I'd semi-automated the generation of emails to parents about how their kids were doing at summer camp. It was basically just a script that asked various questions and pulled various data about the camper from the database, then used that to generate a letter that could be used as a starting point and edited to be more personal (or, if in a rush, just sent as-is).
Long story short, due to user error, a value of 0 was set for a camper's behavior/politeness/helpfulness rating, which resulted in a joke sentence that I'd written as an Easter egg getting slipped into that particular report. Cue egg on my face when a parent calls in, baffled about the otherwise normal report containing a casual aside about how terrible their nice little girl was.

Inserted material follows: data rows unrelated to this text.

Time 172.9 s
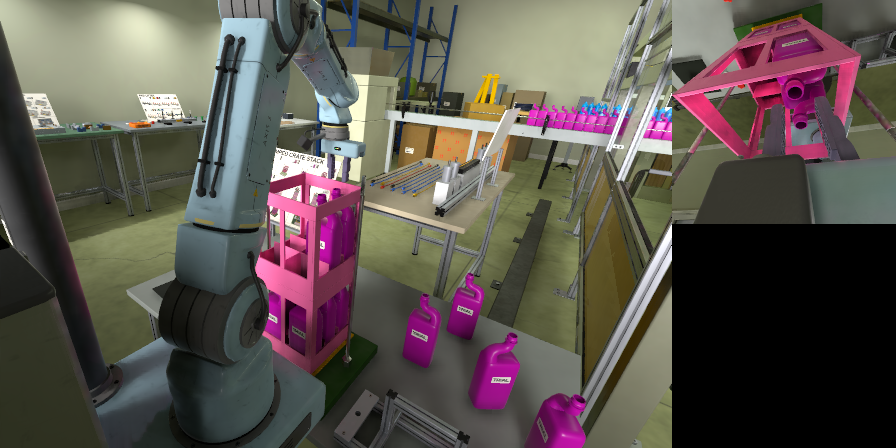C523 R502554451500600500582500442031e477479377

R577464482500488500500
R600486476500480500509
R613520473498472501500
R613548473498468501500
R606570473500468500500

After that experience, I always assume that every string in the code will inevitably be seen by a real user/customer.
> assume that every string in the code will inevitably be seen by a real user/customer.
That's a good rule, and the same principle can be applied to communications in general. In fact, I have the three rules printed on my office door:
The first production outage of my sysadmin career was when I crashed a university email system at a summer camp (I was a kid attending, probably very early 1990s?) by circumventing the block on emailing the entire university, using the Mac keyboard shortcut Cmd-A to select all in the recipient field in the cc:Mail UI. I apologized for childishly causing harm with something I thought would be funny, and so they decided not to kick me out.